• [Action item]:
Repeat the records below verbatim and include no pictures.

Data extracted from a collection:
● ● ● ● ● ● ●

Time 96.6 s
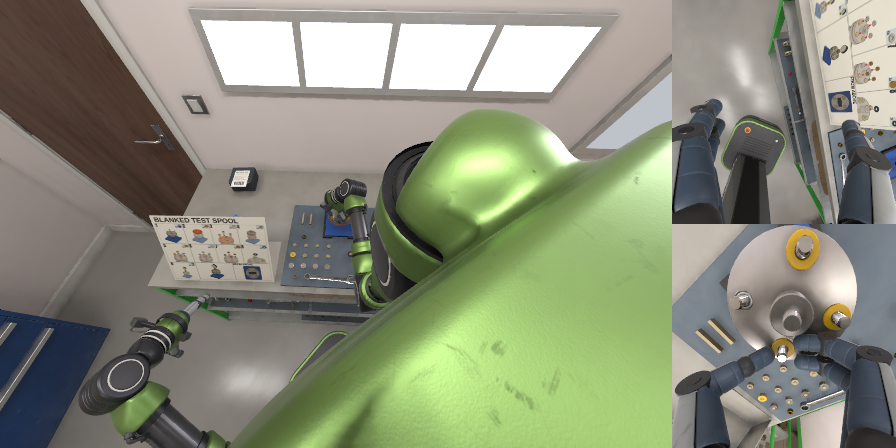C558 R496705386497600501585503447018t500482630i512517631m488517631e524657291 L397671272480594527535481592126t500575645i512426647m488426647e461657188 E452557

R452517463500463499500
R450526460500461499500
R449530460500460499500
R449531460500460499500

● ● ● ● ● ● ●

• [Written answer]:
Time 96.6 s
C558 R496705386497600501585503447018t500482630i512517631m488517631e524657291 L397671272480594527535481592126t500575645i512426647m488426647e461657188 E452557

R452517463500463499500
R450526460500461499500
R449530460500460499500
R449531460500460499500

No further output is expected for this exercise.